Pierre would have started for France that same night, eager as he was to quit the city of disaster where he had lost the last shreds of his faith, but he desired to attend the obsequies, and therefore postponed his departure until the following evening. And thus he would spend one more day in that old crumbling palace, near the corpse of that unhappy young woman to whom he had been so much attached and for whom he would try to find some prayers in the depths of his empty and lacerated heart.

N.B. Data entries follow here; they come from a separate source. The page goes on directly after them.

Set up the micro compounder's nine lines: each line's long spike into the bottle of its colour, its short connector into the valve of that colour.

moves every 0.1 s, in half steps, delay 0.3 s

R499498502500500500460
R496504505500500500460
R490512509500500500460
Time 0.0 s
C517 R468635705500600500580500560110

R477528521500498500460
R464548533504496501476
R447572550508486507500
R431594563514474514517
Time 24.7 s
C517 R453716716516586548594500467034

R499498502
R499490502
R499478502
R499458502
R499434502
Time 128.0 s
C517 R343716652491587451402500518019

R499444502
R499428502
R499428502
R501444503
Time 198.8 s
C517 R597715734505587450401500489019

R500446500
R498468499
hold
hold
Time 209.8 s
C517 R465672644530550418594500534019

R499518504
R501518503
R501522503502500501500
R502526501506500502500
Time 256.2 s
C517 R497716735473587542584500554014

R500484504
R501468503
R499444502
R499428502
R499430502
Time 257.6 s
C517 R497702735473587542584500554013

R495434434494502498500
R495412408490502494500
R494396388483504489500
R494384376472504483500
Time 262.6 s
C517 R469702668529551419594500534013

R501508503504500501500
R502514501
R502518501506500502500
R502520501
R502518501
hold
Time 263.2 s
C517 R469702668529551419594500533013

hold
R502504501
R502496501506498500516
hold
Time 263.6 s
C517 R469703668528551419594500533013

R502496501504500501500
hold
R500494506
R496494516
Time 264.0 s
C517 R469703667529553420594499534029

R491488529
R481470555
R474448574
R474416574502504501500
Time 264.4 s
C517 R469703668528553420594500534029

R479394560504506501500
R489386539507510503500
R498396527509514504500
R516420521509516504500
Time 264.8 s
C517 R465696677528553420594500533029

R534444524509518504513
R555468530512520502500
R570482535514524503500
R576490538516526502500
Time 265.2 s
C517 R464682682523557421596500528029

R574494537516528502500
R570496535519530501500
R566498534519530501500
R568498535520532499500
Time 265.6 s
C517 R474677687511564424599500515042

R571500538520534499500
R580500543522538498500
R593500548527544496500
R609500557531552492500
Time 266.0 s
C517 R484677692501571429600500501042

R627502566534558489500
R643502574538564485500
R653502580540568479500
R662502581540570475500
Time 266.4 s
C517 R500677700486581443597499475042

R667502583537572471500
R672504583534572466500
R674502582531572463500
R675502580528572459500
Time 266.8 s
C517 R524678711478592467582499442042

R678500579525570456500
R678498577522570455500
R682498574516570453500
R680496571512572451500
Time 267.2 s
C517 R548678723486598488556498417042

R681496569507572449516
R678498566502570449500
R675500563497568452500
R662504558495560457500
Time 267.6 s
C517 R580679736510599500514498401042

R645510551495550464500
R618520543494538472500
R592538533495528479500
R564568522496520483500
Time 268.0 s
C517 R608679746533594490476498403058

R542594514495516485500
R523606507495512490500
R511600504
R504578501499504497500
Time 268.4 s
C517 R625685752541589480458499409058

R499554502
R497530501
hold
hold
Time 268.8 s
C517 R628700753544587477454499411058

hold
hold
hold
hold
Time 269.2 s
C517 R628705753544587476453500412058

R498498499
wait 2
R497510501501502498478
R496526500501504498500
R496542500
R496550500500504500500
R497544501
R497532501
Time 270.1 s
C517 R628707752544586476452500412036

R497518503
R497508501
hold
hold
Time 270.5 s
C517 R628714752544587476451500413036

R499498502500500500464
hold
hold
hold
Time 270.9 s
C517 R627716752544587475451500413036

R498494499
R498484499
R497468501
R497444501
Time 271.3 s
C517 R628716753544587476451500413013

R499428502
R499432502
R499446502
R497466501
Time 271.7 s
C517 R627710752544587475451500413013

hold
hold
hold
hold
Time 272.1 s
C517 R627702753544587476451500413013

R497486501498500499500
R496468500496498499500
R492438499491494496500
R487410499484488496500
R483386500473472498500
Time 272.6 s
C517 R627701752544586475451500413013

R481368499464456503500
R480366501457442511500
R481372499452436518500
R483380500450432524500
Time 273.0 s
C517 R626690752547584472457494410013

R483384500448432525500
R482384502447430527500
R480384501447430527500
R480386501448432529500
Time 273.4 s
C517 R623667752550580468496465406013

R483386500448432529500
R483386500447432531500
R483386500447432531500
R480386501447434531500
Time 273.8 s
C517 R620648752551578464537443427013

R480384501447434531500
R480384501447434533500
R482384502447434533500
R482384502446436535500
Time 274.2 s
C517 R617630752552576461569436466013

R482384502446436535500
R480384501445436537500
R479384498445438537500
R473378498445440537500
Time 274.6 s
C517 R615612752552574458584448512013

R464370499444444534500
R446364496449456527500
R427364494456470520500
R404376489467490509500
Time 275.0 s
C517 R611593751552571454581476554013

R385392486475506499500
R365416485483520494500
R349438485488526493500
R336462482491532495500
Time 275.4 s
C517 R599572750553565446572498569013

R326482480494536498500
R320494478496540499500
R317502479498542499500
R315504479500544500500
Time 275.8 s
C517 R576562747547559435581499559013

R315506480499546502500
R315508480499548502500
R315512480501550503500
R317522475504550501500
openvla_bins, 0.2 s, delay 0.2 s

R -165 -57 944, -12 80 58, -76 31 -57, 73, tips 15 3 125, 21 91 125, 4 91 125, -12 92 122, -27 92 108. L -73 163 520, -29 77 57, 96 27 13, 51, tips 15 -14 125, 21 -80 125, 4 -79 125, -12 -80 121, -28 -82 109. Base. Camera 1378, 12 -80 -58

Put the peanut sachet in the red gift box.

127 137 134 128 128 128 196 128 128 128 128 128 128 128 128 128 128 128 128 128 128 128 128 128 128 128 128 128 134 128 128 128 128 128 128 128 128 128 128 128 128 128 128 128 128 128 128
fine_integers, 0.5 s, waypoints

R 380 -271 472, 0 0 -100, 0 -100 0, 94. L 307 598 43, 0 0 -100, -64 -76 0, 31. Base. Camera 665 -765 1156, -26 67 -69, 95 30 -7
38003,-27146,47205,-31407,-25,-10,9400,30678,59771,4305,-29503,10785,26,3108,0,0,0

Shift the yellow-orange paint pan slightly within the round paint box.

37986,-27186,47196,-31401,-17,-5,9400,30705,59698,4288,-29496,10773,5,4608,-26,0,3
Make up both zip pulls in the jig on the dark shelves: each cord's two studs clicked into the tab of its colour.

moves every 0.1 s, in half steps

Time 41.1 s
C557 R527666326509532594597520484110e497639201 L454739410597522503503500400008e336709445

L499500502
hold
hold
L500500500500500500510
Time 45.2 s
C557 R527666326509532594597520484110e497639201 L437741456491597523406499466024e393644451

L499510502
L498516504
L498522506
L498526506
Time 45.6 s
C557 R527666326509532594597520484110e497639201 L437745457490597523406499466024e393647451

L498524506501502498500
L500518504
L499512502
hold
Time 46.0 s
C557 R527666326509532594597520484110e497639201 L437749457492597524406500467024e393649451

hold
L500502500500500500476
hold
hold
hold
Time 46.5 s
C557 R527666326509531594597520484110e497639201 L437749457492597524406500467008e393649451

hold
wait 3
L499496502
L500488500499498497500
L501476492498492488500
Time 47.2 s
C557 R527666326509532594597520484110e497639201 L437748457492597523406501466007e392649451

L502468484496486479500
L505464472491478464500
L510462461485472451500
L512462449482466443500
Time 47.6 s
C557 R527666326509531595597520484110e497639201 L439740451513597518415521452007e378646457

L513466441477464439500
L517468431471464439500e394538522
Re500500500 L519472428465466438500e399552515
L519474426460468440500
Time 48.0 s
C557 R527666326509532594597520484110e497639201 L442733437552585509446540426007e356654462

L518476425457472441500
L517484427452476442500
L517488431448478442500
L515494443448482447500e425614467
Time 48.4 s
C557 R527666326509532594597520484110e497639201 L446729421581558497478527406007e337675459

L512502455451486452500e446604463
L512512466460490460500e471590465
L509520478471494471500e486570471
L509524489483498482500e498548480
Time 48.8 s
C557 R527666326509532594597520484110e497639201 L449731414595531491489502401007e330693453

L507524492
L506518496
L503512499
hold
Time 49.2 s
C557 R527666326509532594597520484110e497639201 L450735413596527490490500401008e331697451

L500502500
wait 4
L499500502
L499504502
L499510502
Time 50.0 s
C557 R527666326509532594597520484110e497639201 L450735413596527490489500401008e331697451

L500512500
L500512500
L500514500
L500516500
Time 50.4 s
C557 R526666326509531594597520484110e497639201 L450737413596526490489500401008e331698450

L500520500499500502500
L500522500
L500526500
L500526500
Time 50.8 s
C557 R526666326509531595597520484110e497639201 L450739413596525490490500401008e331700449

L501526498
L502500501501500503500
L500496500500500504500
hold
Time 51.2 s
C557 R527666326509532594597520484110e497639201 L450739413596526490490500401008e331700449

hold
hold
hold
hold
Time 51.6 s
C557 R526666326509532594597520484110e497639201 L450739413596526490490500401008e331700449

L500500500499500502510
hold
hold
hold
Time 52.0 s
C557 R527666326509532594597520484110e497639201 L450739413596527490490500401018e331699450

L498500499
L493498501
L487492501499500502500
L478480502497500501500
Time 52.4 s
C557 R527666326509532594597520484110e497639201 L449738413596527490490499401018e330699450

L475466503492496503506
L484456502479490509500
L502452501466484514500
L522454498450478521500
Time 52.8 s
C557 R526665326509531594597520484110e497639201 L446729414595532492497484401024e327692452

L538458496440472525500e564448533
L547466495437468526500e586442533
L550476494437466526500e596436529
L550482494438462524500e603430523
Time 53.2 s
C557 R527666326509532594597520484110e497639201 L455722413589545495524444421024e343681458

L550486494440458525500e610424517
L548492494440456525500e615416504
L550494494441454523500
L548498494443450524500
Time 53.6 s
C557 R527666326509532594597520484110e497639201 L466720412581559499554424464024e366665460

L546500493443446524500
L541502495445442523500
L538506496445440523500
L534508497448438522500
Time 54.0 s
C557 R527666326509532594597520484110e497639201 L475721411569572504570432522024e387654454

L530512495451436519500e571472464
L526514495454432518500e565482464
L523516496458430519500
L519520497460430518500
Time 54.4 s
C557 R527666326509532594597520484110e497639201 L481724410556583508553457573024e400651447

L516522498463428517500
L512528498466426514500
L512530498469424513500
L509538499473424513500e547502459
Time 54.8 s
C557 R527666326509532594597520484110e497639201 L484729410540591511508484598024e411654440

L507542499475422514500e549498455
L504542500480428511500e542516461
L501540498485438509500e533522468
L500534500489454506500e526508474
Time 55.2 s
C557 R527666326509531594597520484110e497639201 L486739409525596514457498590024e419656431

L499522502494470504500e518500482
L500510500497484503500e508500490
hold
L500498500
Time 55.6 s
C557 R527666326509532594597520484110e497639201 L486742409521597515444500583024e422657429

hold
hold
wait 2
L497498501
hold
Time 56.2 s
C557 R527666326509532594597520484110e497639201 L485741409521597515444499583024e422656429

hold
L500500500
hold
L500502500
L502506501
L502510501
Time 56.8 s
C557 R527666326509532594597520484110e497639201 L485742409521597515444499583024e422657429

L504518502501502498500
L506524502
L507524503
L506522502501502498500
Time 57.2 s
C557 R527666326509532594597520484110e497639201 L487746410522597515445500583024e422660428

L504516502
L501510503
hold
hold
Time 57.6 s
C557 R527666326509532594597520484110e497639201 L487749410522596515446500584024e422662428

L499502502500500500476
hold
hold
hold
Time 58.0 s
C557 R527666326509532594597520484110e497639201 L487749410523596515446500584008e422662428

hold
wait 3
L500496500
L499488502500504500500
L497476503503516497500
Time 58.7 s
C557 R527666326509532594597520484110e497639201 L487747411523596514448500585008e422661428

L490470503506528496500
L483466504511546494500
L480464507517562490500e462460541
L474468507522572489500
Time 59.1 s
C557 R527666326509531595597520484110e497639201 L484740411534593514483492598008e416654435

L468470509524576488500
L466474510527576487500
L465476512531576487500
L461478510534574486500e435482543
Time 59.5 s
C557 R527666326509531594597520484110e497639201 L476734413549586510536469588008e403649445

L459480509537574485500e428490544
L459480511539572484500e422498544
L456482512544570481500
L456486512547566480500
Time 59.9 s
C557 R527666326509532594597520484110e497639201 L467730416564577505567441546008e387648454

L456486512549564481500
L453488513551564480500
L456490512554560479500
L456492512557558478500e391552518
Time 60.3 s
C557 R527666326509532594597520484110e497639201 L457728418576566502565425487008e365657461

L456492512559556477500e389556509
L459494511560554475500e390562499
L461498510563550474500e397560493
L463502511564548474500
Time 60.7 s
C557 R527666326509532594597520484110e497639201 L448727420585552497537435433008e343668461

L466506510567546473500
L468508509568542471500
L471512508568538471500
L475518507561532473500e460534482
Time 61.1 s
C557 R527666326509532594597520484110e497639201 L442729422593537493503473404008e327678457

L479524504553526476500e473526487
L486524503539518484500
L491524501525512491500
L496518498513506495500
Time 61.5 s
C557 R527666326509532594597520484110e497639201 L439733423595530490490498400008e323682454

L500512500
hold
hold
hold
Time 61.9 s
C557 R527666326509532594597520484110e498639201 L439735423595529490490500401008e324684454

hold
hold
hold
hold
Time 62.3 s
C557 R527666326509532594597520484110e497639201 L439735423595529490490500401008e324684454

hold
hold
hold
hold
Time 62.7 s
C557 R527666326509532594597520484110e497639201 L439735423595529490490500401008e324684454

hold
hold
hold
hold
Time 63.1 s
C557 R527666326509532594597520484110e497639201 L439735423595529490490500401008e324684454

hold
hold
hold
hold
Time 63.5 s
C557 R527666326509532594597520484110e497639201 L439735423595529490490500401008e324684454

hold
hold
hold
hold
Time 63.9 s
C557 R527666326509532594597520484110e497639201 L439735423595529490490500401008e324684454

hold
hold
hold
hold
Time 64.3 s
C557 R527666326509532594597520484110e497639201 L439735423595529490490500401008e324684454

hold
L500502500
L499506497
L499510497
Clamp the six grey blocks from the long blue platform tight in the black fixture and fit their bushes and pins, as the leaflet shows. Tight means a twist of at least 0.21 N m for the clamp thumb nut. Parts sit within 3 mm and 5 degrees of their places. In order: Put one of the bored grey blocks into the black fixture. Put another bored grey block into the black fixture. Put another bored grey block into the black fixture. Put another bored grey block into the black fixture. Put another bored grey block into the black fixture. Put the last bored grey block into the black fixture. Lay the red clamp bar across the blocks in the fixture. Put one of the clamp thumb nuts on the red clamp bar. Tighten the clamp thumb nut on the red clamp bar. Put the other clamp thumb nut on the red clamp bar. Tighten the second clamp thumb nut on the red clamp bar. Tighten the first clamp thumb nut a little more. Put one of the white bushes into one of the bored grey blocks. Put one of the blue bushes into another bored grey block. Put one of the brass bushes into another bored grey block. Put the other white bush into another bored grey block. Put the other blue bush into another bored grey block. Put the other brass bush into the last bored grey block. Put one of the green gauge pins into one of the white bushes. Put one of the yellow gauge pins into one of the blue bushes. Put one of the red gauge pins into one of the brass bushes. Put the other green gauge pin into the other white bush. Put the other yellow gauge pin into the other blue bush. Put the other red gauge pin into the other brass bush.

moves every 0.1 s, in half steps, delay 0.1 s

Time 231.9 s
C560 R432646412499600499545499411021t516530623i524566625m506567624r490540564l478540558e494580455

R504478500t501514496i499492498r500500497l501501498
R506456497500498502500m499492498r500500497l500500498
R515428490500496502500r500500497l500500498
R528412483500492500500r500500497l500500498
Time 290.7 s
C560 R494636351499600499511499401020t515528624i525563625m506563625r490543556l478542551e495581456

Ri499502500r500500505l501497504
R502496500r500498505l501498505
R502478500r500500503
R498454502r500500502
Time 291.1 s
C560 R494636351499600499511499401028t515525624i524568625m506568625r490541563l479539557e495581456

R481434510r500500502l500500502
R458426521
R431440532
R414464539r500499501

When he reached the threshold of the Cardinal's reception-rooms, he suddenly remembered his first visit to them. They still presented the same aspect of ancient princely pomp falling into decay and dust. The doors of the three large ante-rooms were wide open, and the rooms themselves were at that early hour still empty. In the first one, the servants' anteroom, there was nobody but Giacomo who stood motionless in his black livery in front of the old red hat hanging under the /baldacchino/ where spiders spun their webs between the crumbling tassels. In the second room, which the secretary formerly had occupied, Abbe Paparelli, the train-bearer, was softly walking up and down whilst waiting for visitors; and with his conquering humility, his all-powerful obsequiousness, he had never before so closely resembled an old maid, whitened and wrinkled by excess of devout observances. Finally, in the third ante-room, the /anticamera nobile/, where the red cap lay on a credence facing the large imperious portrait of the Cardinal in ceremonial costume, there was Don Vigilio who had left his little work-table to station himself at the door of the throne-room and there bow to those who crossed the threshold. And on that gloomy winter morning the rooms appeared more mournful and dilapidated than ever, the hangings frayed and ragged, the few articles of furniture covered with dust, the old wood-work crumbling beneath the continuous onslaught of worms, and the ceilings alone retaining their pompous show of gilding and painting.